The time has finally come. My subscription to Match will end in 16 days. I confirmed that last night by checking my account to make sure that I am not accidentally billed for the service. But then starts the lottery psychology of “ya gotta be in it to win it”. So, is the Match membership like the lottery??
Clearly, if I am not a member, I put myself in that same place as the person who doesn’t win the lottery, then complains about not winning. To continue the analogy, the odds of winning certainly feel similar.
Messages come on Match, like losing tickets for those who play; excited at the prospect of a win, then the slow defeat as the announcer reads off the numbers or as the last scratch off boxes are revealed.
How do expectations play into the games? Clearly, expecting to win at the game of lottery has no effect, other than the motivation and inspiration that it takes to get one to go to the store and spend hard earned money on a ticket or a scratch off.
In life, however, do the expectations that we put forth, have any effort on the results that we receive? I am reasonably sure that the answer is yes, but that does not make my efforts to be positive any more likely. I am sarcastic by nature, and negative by experience.
Insert frown face.
I can’t help it; or at least, I don’t think I can.
I take full responsibility for what I do in my life, but I am at the point, where I am almost willing to accept that things are going to be a certain way because in spite of trying so hard, in the past, the road ahead of me seems to be a challenging one.
I am either that “old dog” incapable of learning new tricks or my life experience has led me to say:
Here is how many f**ks I give
I want to care. I want to do better. I want to be in a place where someone appreciates all that I have to offer, but I no longer care about changing to suit the needs of others. Some of the most successful relationships I see seem to involve one party being willing to accept a whole lot of crap, rather than responding. I know and understand the whole idea about picking my battles. I do that day in and out with my kids, but in a relationship, there is a limit as to how much I am willing to swallow. The meter goes to tilt, and I explode. Maybe it is because of the people I have chosen to be with, but it always seems as though I am the one working at the relationship, and the other person has their settings set to receive only.
I am no longer sure if I would like me if I met me.
I am afraid of the vibes I give off, but I am not sure it is possible to change them any longer.
Living life on the verge of tears since my divorce, I have made my shell both impenetrable and fragile at the same time.
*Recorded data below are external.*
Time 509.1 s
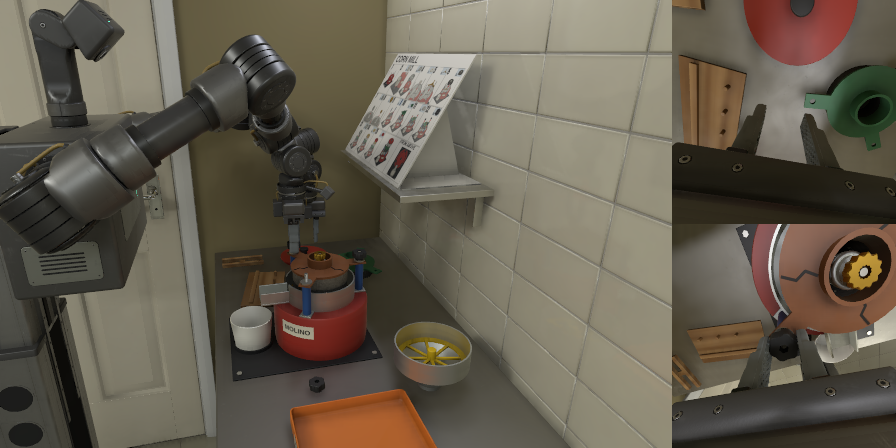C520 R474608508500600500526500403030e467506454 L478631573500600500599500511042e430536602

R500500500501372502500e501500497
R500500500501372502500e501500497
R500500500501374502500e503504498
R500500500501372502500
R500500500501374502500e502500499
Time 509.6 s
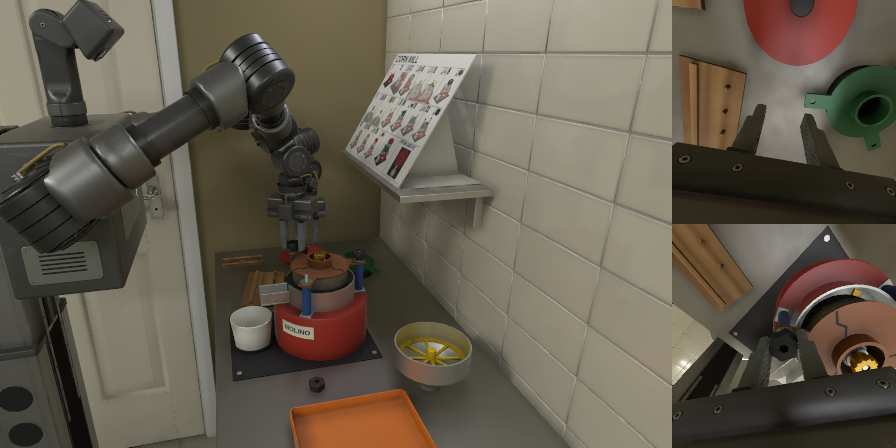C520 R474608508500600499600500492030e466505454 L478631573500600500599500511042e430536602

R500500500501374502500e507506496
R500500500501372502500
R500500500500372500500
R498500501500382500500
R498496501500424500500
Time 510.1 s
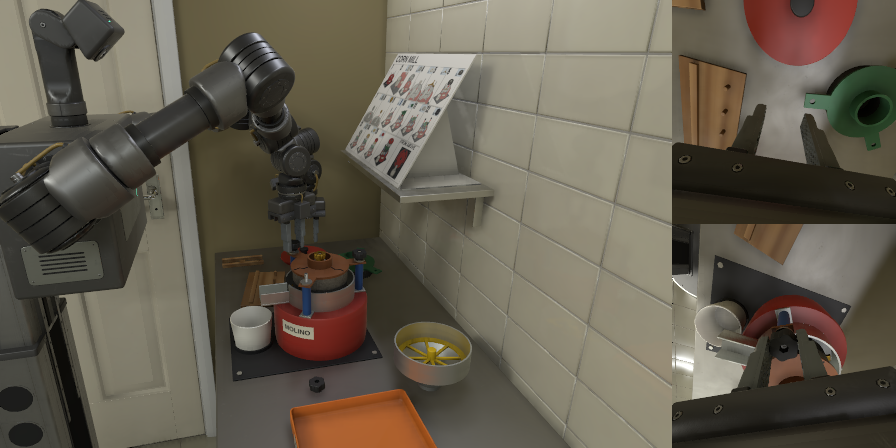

Those who hardly know me still have the power to hurt my feelings, so I avoid involvement.
Sitting at the dining room table recently, I heard my son ask GF for a piece of receipt that she had. Her response? OK…. twenty minutes pass. Can I have that receipt when you get a second? Sure. ( browsing Facebook) She gets up to do other things, NOT getting the receipt. I look at him for some response, knowing that whatever she wants, he jumps to respond. He looks at me, somewhat knowing what I was thinking. He asks again. To which she responds, Yep. No longer able to stay silent, I ask him how he keeps his composure; I could not do it. He chuckles and said, I know. I just do.
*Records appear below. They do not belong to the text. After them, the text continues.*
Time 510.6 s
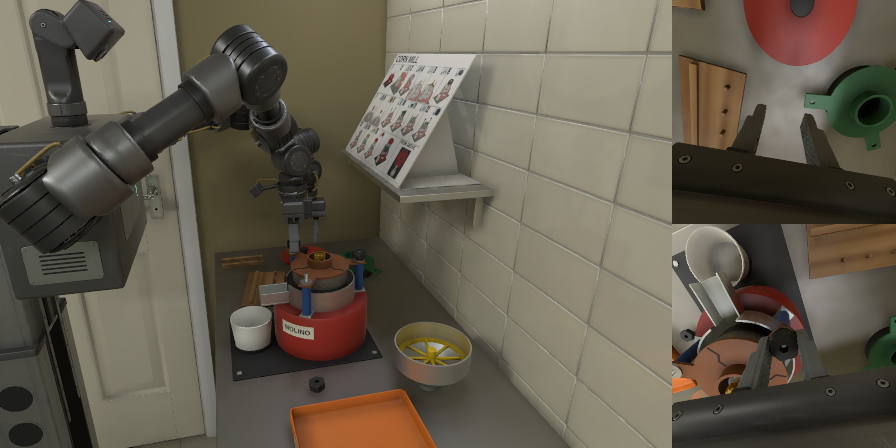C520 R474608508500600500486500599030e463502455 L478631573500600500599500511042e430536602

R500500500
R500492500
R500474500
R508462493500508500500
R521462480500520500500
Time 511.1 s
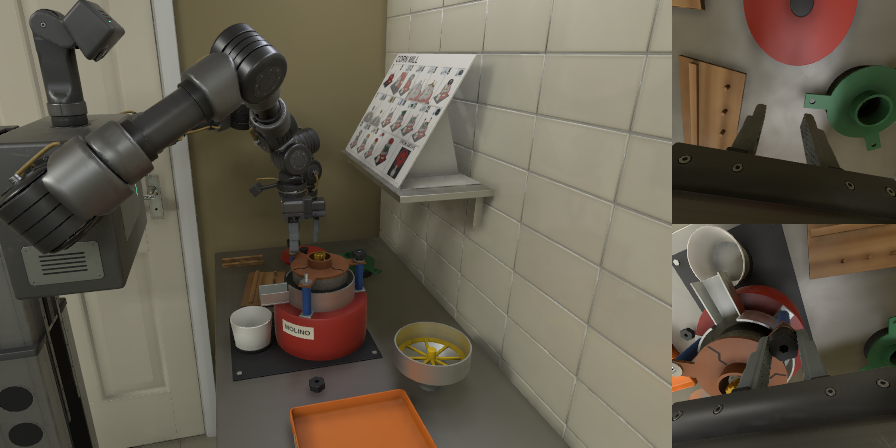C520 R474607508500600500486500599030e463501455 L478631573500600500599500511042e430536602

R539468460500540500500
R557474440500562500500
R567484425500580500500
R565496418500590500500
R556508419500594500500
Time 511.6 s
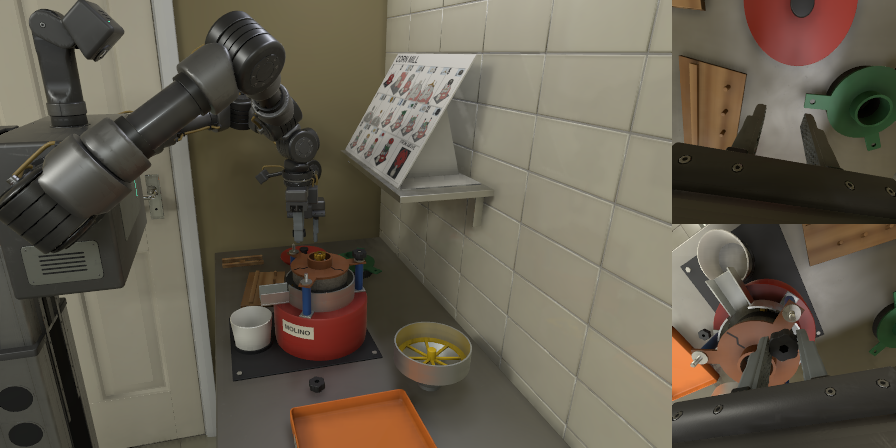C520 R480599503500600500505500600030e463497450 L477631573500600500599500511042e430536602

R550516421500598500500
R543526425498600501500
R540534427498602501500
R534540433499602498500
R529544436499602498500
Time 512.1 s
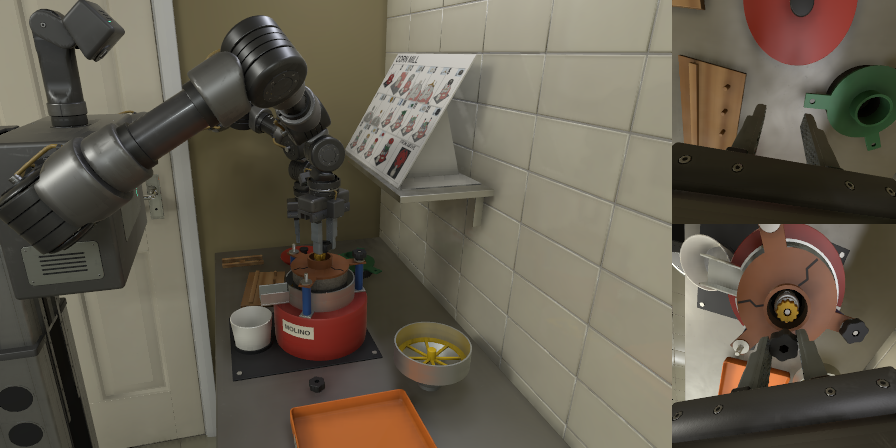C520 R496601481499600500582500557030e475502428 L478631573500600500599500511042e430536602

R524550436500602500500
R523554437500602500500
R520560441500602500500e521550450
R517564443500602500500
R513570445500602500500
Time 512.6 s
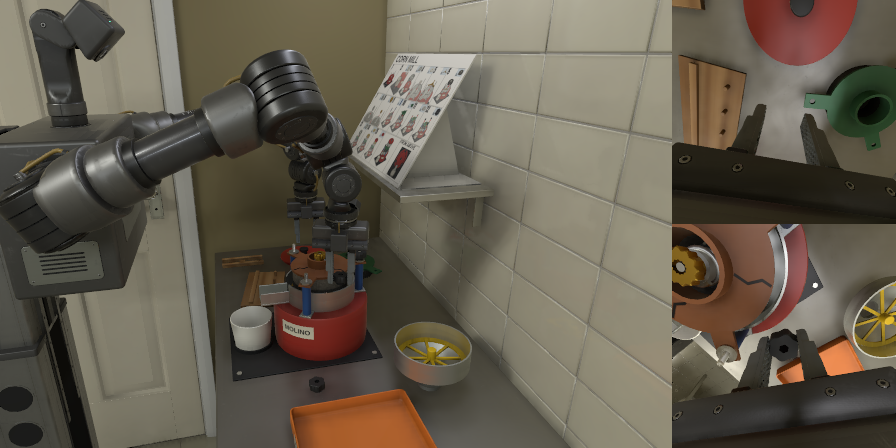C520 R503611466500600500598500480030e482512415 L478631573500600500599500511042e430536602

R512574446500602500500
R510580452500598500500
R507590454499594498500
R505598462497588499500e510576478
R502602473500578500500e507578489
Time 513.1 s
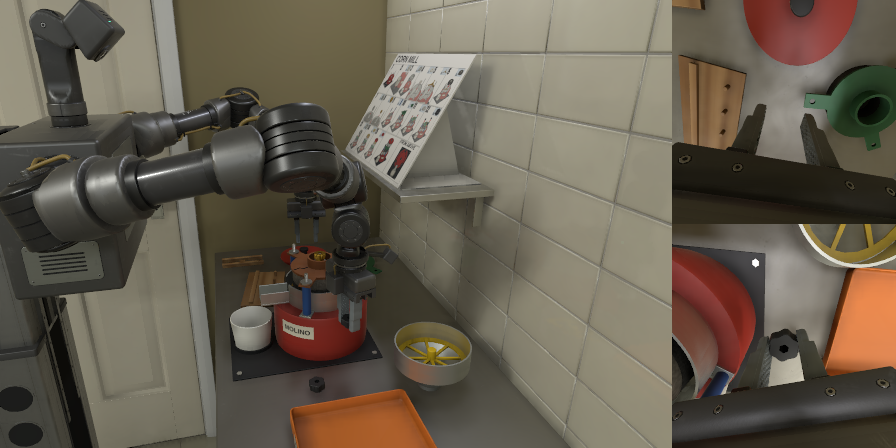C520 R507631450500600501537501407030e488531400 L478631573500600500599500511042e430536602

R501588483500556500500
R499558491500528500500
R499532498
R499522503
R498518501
Is this a skill or a gene that I am missing? He asked for the receipt; GET HIM THE DARN PIECE OF PAPER!!!!!!!!!!!!!!!.
So, is he maturely making a choice? Am I immaturely making a choice to be alone? Is he setting himself up to be hurt or taken advantage of later? Does his love for her blind him to a potential problem? Am I in any position to give advice, being a single, twice divorced person, alone at the age of 49?
Tough questions, but looking back and thinking and re-thinking as I do a lot, I still fail to see how I could have tried any harder to protect my marriage ( the first one, because the second one wasn’t worth saving).
So, again, when I am wrong, I am wrong. I gladly admit my mistakes and look for ways to improve myself. But I am willing to risk being alone, if the choice means that I will be with someone who lacks respect for who I am.
Renew, or not to renew Match. I don’t know. I will re-assess in 15 days, or maybe just toast the the end of wasting that money. Maybe I will buy a lottery ticket instead.